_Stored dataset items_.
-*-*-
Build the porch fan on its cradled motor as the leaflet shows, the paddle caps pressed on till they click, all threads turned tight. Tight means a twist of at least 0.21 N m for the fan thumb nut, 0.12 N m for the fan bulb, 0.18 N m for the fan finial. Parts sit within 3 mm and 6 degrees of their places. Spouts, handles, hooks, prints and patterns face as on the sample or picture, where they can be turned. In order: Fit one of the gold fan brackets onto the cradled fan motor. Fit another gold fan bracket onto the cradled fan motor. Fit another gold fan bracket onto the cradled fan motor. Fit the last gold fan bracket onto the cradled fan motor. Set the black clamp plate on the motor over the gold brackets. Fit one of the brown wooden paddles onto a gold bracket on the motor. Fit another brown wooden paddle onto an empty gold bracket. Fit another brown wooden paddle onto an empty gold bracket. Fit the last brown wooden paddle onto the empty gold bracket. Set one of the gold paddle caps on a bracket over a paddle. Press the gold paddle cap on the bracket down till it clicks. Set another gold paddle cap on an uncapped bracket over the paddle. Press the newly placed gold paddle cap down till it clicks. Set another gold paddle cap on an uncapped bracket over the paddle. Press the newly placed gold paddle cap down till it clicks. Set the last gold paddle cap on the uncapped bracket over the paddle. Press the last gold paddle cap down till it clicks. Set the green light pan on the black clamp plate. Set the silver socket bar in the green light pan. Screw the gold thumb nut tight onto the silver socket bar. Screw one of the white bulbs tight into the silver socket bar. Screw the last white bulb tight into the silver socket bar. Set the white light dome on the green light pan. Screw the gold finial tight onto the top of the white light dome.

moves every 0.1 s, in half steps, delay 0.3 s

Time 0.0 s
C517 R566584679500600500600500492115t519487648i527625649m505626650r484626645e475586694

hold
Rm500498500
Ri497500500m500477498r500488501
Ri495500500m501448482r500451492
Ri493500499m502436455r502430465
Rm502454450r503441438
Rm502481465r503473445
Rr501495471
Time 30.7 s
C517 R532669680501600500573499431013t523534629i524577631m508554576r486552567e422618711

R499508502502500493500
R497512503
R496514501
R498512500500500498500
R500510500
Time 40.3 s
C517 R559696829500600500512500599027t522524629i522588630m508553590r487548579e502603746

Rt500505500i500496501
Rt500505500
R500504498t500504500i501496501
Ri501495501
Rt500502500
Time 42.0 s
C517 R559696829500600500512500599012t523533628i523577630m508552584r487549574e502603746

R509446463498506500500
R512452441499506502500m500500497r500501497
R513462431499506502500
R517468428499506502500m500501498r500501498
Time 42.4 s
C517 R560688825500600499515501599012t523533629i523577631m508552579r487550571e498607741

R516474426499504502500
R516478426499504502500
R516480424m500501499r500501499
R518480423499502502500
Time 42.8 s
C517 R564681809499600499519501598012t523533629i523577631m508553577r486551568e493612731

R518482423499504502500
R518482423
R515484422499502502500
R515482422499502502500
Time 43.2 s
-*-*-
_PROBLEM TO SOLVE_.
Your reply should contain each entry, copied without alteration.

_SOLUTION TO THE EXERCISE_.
Build the porch fan on its cradled motor as the leaflet shows, the paddle caps pressed on till they click, all threads turned tight. Tight means a twist of at least 0.21 N m for the fan thumb nut, 0.12 N m for the fan bulb, 0.18 N m for the fan finial. Parts sit within 3 mm and 6 degrees of their places. Spouts, handles, hooks, prints and patterns face as on the sample or picture, where they can be turned. In order: Fit one of the gold fan brackets onto the cradled fan motor. Fit another gold fan bracket onto the cradled fan motor. Fit another gold fan bracket onto the cradled fan motor. Fit the last gold fan bracket onto the cradled fan motor. Set the black clamp plate on the motor over the gold brackets. Fit one of the brown wooden paddles onto a gold bracket on the motor. Fit another brown wooden paddle onto an empty gold bracket. Fit another brown wooden paddle onto an empty gold bracket. Fit the last brown wooden paddle onto the empty gold bracket. Set one of the gold paddle caps on a bracket over a paddle. Press the gold paddle cap on the bracket down till it clicks. Set another gold paddle cap on an uncapped bracket over the paddle. Press the newly placed gold paddle cap down till it clicks. Set another gold paddle cap on an uncapped bracket over the paddle. Press the newly placed gold paddle cap down till it clicks. Set the last gold paddle cap on the uncapped bracket over the paddle. Press the last gold paddle cap down till it clicks. Set the green light pan on the black clamp plate. Set the silver socket bar in the green light pan. Screw the gold thumb nut tight onto the silver socket bar. Screw one of the white bulbs tight into the silver socket bar. Screw the last white bulb tight into the silver socket bar. Set the white light dome on the green light pan. Screw the gold finial tight onto the top of the white light dome.

moves every 0.1 s, in half steps, delay 0.3 s

Time 0.0 s
C517 R566584679500600500600500492115t519487648i527625649m505626650r484626645e475586694

hold
Rm500498500
Ri497500500m500477498r500488501
Ri495500500m501448482r500451492
Ri493500499m502436455r502430465
Rm502454450r503441438
Rm502481465r503473445
Rr501495471
Time 30.7 s
C517 R532669680501600500573499431013t523534629i524577631m508554576r486552567e422618711

R499508502502500493500
R497512503
R496514501
R498512500500500498500
R500510500
Time 40.3 s
C517 R559696829500600500512500599027t522524629i522588630m508553590r487548579e502603746

Rt500505500i500496501
Rt500505500
R500504498t500504500i501496501
Ri501495501
Rt500502500
Time 42.0 s
C517 R559696829500600500512500599012t523533628i523577630m508552584r487549574e502603746

R509446463498506500500
R512452441499506502500m500500497r500501497
R513462431499506502500
R517468428499506502500m500501498r500501498
Time 42.4 s
C517 R560688825500600499515501599012t523533629i523577631m508552579r487550571e498607741

R516474426499504502500
R516478426499504502500
R516480424m500501499r500501499
R518480423499502502500
Time 42.8 s
C517 R564681809499600499519501598012t523533629i523577631m508553577r486551568e493612731

R518482423499504502500
R518482423
R515484422499502502500
R515482422499502502500
Time 43.2 s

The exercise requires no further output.